Tanned human RBC agglutination assay.

Agglutination assays using tannic acid-treated human RBCs were performed as described previously (25). Briefly, KqPF9 and UTI89 were grown overnight statically at 37°C in Luria Bertani (LB) broth. Overnight cultures were normalized to an OD600 of 0.5 with sterile 1× PBS. Once normalized, 1 ml of culture was pelleted and then resuspended in 1 ml of sterile PBS. Tanned human RBCs and bacterial solutions were then added at a 1:1 ratio to the surface of a glass slide and gently rocked until mixed. Slides were observed and agglutination was scored as present (+) or absent (−) after 10 min. Tanned human RBCs added to an equal volume of 1× PBS were used as an additional negative control.

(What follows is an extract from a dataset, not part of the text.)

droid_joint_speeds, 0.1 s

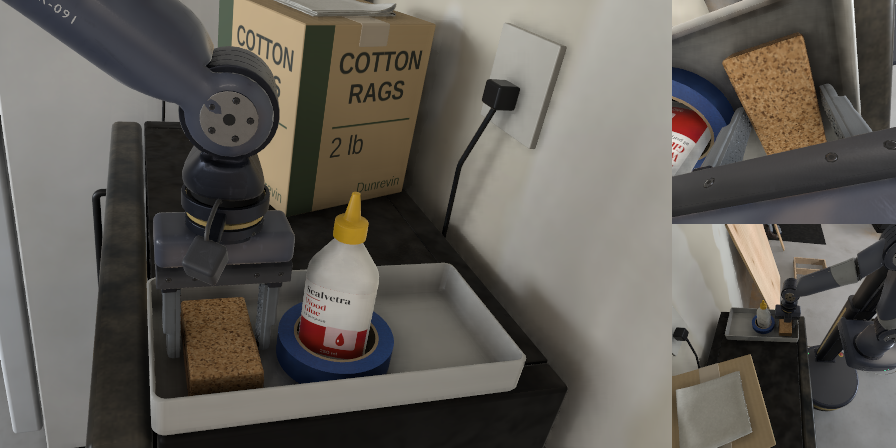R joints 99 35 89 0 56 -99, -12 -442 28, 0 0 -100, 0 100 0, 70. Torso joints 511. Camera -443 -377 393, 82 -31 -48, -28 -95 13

Multiple sequence alignments.

The fimK genes of 10 different K. pneumoniae and K. quasipneumoniae strains that were previously reported in the NCBI database were compiled. The fimK sequences of three K. quasipneumoniae isolates with sequence IDs CP065841.1 (PF9), CP065838.1 (PF26), and CP065846.1 (PF42) whose whole-genome sequencing was performed and previously reported were also used for alignment (5). Following collation of the translated fimK sequences, their amino acid sequence alignment was performed using Muscle software with default parameters (52, 53). The alignments were then exported to NCBI’s multiple sequence aligner for further analysis.

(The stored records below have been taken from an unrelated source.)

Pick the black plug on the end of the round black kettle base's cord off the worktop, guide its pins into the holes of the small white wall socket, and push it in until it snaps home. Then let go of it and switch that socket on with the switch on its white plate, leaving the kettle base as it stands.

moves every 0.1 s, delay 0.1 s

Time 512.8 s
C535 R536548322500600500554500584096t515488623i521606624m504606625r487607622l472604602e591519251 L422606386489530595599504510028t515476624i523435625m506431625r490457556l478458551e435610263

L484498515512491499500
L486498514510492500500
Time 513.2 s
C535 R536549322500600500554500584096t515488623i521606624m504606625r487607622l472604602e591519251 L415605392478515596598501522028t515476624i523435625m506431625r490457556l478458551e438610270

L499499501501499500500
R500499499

Phase assay of the fimS invertible element of fim operon.

The fimS phase assays were performed similarly as described previously (84). KqPF9 and TOP52 isolates were grown overnight at 37°C in static conditions and harvested by centrifugation, and their genomic DNA was extracted using the Easy-DNA kit (Invitrogen). PCR primers were designed as listed in Table S2 to amplify nucleotide segments 5′ and 3′ to the respective fimS regions (Fig. S3C). The “on” phase generated a PCR product of size 905 bp while the “off” phase generated a product of size 356 bp. Based on the size of the PCR products as analyzed by 1% agarose gel electrophoresis, the corresponding “on” or “off” phase of the fimS switch was determined.

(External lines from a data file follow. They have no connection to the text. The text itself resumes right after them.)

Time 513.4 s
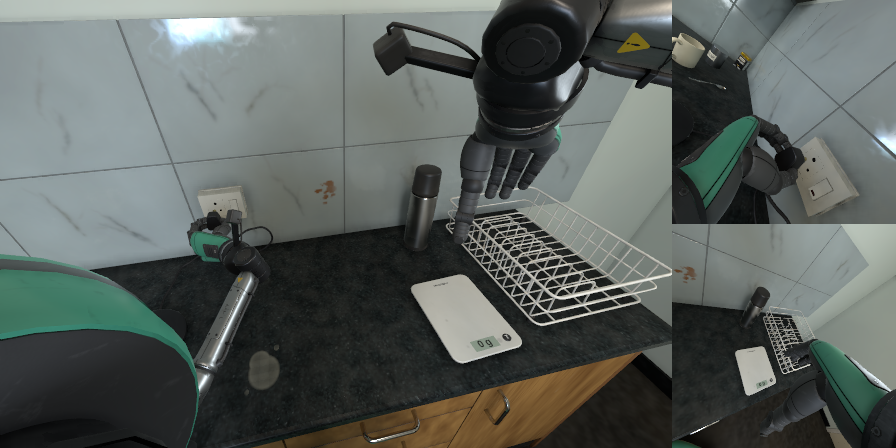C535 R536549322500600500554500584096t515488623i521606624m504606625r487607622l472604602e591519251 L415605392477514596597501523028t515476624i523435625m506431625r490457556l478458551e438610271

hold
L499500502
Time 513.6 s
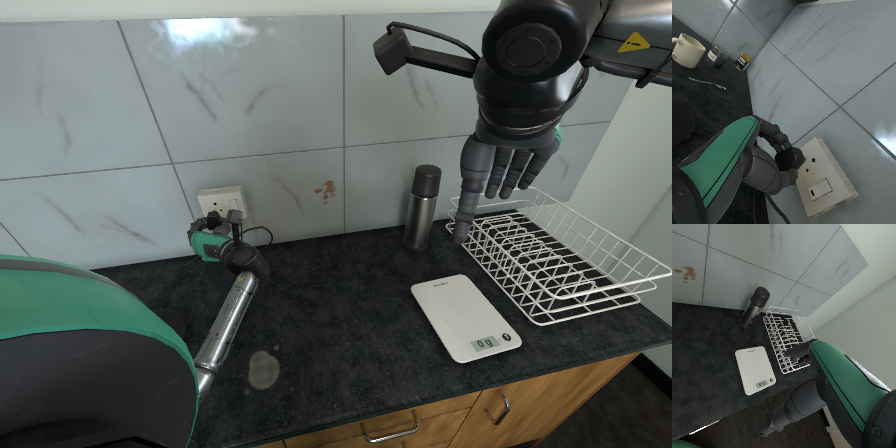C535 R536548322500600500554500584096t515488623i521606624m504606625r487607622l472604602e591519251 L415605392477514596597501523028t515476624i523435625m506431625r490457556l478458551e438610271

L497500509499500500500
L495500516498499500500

Negative stain electron microscopy.

Negative staining and electron microscopy were performed as previously described (85). Briefly, a Formvar-coated carbon-reinforced copper grid was placed with the film side down, on a droplet of a bacterial suspension for 2 min. Filter paper was used to remove excess liquid and the grid was stained for 30 s on droplets of 1.25% phosphotungstic acid (pH 6.5). Electron microscopy was performed with a JEOL 1400+ transmission electron microscope using Gatan Microscopy Suite (GMS) software.

Statistical analysis.

All statistical analysis was performed using GraphPad Prism (9.1.0). For pairwise comparisons, significance was evaluated by paired two-tailed Student’s t test. For multiple comparisons, significance was evaluated using one-way ANOVA with Dunnett’s multiple-comparison test. For all tests, significance was as follows: *, P ≤ 0.05; **, P ≤ 0.01; ***, P ≤ 0.001; ****, P ≤ 0.0001.